At the same time, the pandemic provided a huge opportunity to completely rethink healthcare provision. Restrictions meant a step change in the use of artificial intelligence, tele-healthcare and the numbers of both patients and staff connecting remotely. This radical review of the way we interface with healthcare has big implications for the future of hospital design. More so now, designers are working with clinicians to rethink overall capacity & functionality, ensuring the flexibility, resilience, and futureproofing of all spaces.


Venessa Hermantes, Director of HERMANTES STUDIO commented,


“Based on our recent collaboration on innovative new hospital designs for Our Hospital, Jersey and redevelopment works at UCLH, Central London, we are increasingly having design discussions around maximising staff wellbeing and flexible, future-proofed facilities for our clients’ workforces.

This was rarely discussed or embraced by client teams in previous years with these key areas seen as ‘back-of-house’ amongst these large hospital layouts with design & spending priorities being on patient-focused spaces. The whole focus on wellbeing for everyone is changing how we approach hospital design in exciting new ways. Wellbeing in ALL workplace sectors should be high on everyone’s agenda.

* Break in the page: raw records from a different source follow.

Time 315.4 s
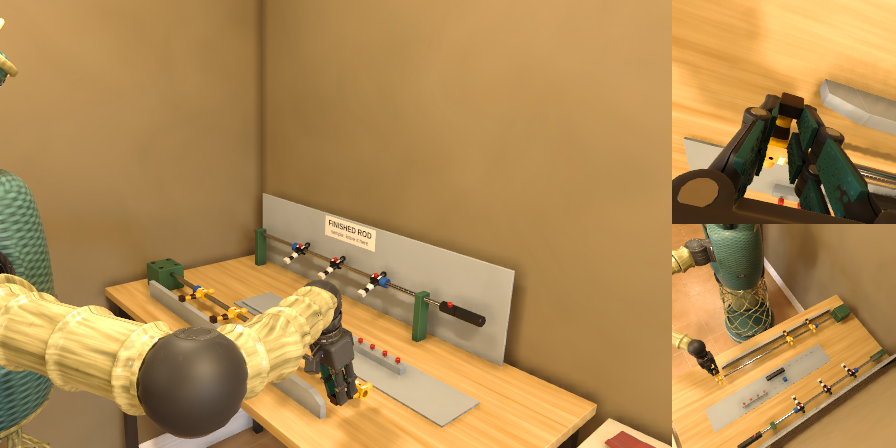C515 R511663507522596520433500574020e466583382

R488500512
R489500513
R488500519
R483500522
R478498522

Aspirational, high-quality and therapeutic staff environments should ensure people can thrive in their workplace and are essential for the future of healthcare. More than ever before it’s about creating human-centric environments, retaining exceptional talent and ensuring staff can perform their roles effectively whilst feeling supported and empowered.”

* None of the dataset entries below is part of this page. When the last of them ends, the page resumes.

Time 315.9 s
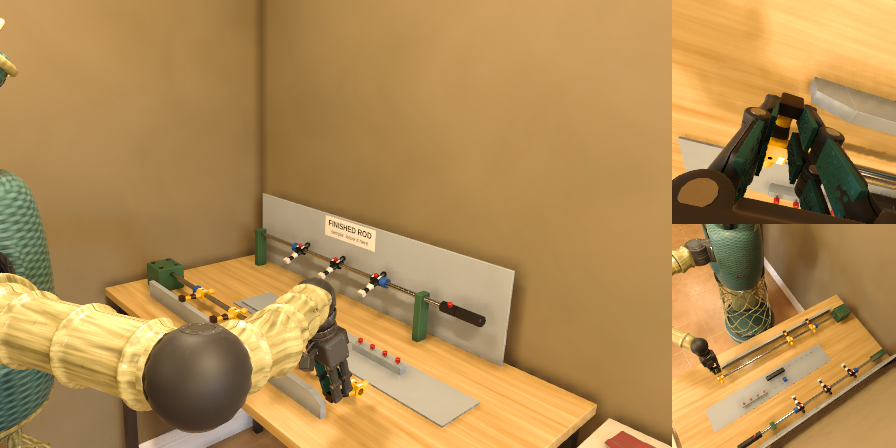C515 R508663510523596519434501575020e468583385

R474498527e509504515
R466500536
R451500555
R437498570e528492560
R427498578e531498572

Established knowledge tells us that poor work environments have a direct influence on productivity and wellness. The specific quality of a place directly affects its organizational functionality, individual workers’ satisfaction, work life balance and the overall culture. In a healthcare setting this can lead to stress, absenteeism, high levels of staff turnover, even medical errors. Ultimately these factors can compromise the overall quality of care.

In contrast, a carefully designed and supportive workplace can be described as an environment that attracts individuals into the health professions, encourages them to remain in the workforce and enables them to perform well and enjoy their role. Something that is fast being recognised by policy makers and commissioners. In late 2021 the NHS released its updated ‘NHS health and wellbeing framework’ a high-level culture change toolkit aimed at the wellbeing of staff. It identified the working environment as a core factor citing that staff ‘need an environment in which there is not only an absence of harmful conditions that can cause injury and illness but one that supports healthy choices and offers resources to actively encourage healthy behaviour.’

While some aspects of modern life have changed forever, others continue to undergo rapid advances that will see them unrecognisable by 2030. This is certainly the case with healthcare delivery.

The role of specialist design teams working on hospitals will be to synthesise as much incoming research as possible and shape this understanding into future-ready, destination workplaces where the wellbeing and comfort of both staff and patients is encoded into the fabric of the building.